Dossier n°

Justes en France


Patrick Cabanel consacre une étude essentielle aux 3 3376 Françaises, Français et étrangers en France à qui a été décerné le titre de « Justes parmi les nations » (Histoire des Justes de France, Armand Colin, 409 p., 27,50 €). Durant la Seconde Guerre mondiale, ils ont, au péril de leur vie et sans contrepartie, sauvé au moins un Juif. La récompense qui les honore constitue la plus haute distinction civile décernée par l’Etat d’Israël depuis 1963. Parmi les récipiendaires figurent de nombreux protestants dont Patrick Cabanel est d’abord le spécialiste. Il est venu à l’étude de la Solution finale par l’histoire du protestantisme français, mais aussi par celle de l’école, de ses maîtres et de ses maîtresses. Il travaille sur le sauvetage des Juifs depuis ses premières enquêtes de 1982 sur les Cévennes comme terre de refuge. Il a récemment édité le journal et la correspondance d’Alice Ferrières, institutrice protestante cévenole en poste à Murat (Cantal) qui a œuvré sans relâche pour cacher des enfants juifs et les soustraire au génocide (Calmann-Lévy, 2010). Elle se trouve, comme l’écrit Cabanel, « au confluent de la mémoire huguenote et de l’universalisme républicain – deux sources qui coulent bien dans le même sens ».

Après la guerre, les enfants sauvés ont tenté de retrouver leurs sauveteurs. Certains y sont parvenus, se donnant alors un passé tandis que les seconds pouvaient eux aussi commencer de vivre en paix avec leur mémoire, enfin soulagés. D’autres n’ont pas pu. Les traces ont été perdues.
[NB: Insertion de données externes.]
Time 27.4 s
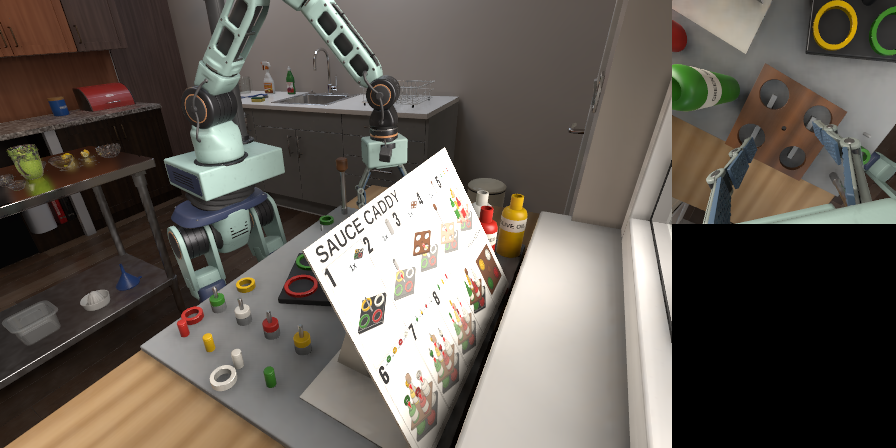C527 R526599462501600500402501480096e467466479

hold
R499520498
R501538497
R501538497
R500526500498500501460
Les souvenirs des enfants demeuraient trop imprécis. « Certains sauveteurs n’ont jamais pu être nommés Justes ». Comme le rappelle Patrick Cabanel en conclusion d’une recherche d’une gravité et d’une justesse sans égal, la catégorie des Justes a été étendue à d’autres génocides, extension qui « peut nouer des génocides les uns aux autres, en révélant l’universalité de cette forme de violence, quelque spécifique que soit chaque catastrophe, et en rappelant qu’à chaque fois des hommes et des femmes ont pris le parti d’opposer, parfois frontalement, plus souvent en offrant aux victimes atteintes ou désignées des formes de secours, d’aide ou de témoignage contre le déni et l’oubli ». Ainsi apprenons-nous « à écrire l’histoire en sortant du huis clos des bourreaux et des victimes et en abordant un tiers parti généralement très majoritaire ».